Am Uniper-Standort Gelsenkirchen-Scholven entsteht eine der weltweit ersten Demonstrationsanlagen für das Ammoniak-Cracking im industriellen Maßstab. Alle erforderlichen Genehmigungen liegen vor, der Bau läuft bereits und die Inbetriebnahme ist für Ende 2026 geplant. Ammoniak lässt sich über große Entfernungen einfacher lagern und transportieren als reiner Wasserstoff.

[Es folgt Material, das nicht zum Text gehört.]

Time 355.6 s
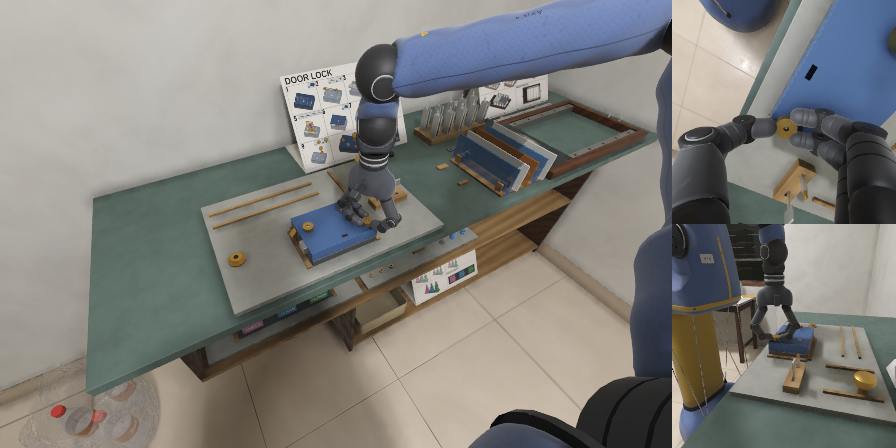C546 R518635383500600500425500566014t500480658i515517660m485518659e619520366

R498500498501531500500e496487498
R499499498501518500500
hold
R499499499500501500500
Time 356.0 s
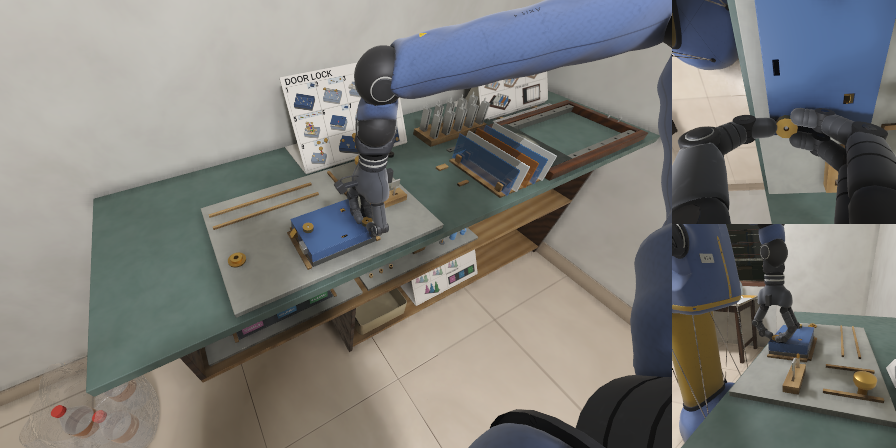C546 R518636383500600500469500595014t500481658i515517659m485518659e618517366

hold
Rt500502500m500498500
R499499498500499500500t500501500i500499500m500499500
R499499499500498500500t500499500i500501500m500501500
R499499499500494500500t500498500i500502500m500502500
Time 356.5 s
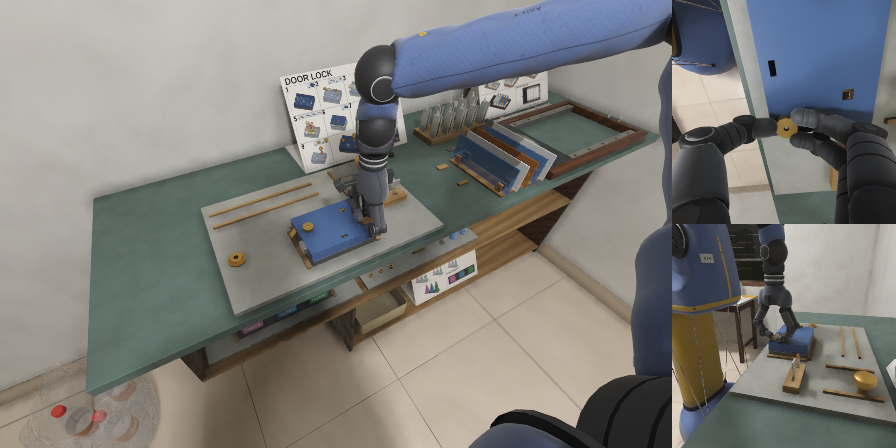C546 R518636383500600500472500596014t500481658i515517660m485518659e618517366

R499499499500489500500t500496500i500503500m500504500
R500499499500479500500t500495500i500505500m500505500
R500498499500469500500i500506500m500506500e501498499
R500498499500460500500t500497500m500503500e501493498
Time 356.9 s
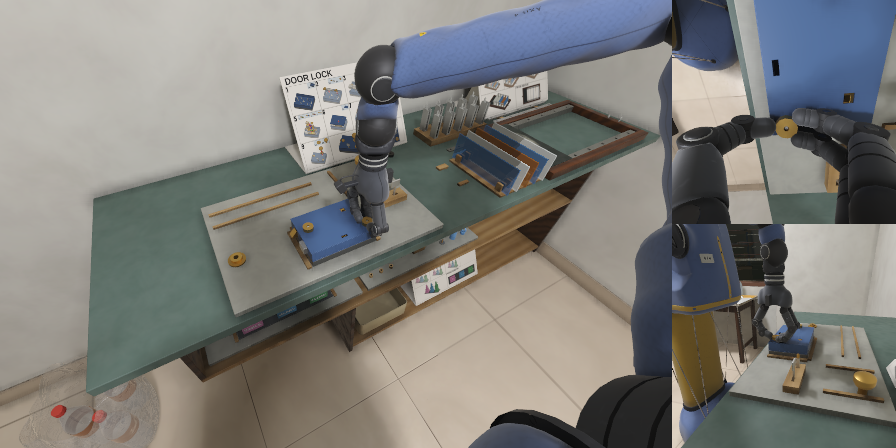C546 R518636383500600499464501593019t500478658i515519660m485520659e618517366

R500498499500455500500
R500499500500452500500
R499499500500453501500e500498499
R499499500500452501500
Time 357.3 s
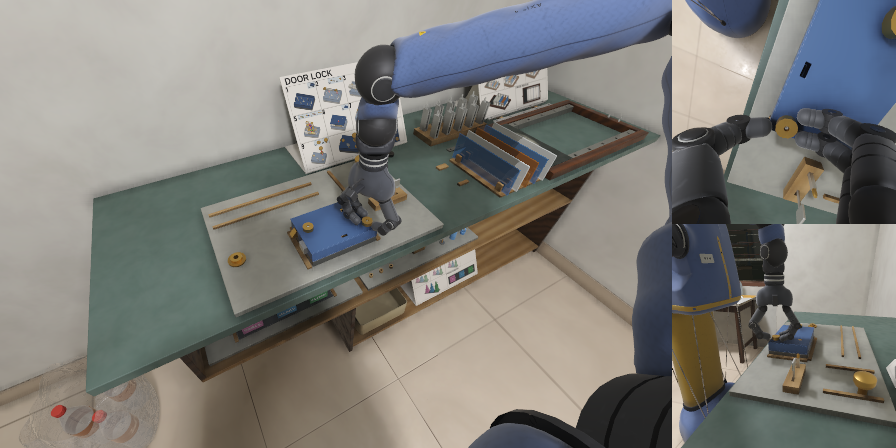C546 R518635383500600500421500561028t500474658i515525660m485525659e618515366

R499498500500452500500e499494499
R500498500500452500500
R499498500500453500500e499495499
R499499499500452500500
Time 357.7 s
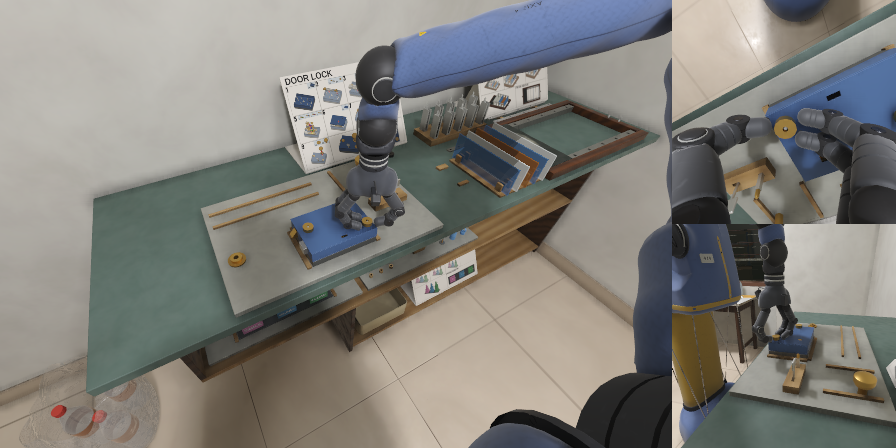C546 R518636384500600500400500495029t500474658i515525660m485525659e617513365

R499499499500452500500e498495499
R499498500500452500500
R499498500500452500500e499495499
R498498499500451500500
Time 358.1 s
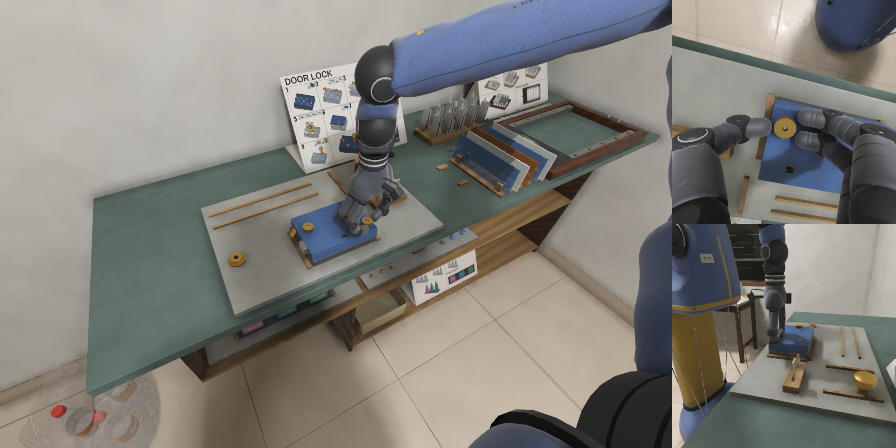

Durch das Cracking-Verfahren wird Ammoniak bei hoher Temperatur katalytisch in Wasserstoff und Stickstoff zerlegt und für eine hohe Wasserstoffreinheit der Stickstoff abgetrennt. Die Anlage soll bis zu 4 Tonnen Wasserstoff pro Tag bereitstellen und damit zeigen, wie internationale Importe von Wasserstoffträgern künftig für industrielle Anwendungen nutzbar gemacht werden können.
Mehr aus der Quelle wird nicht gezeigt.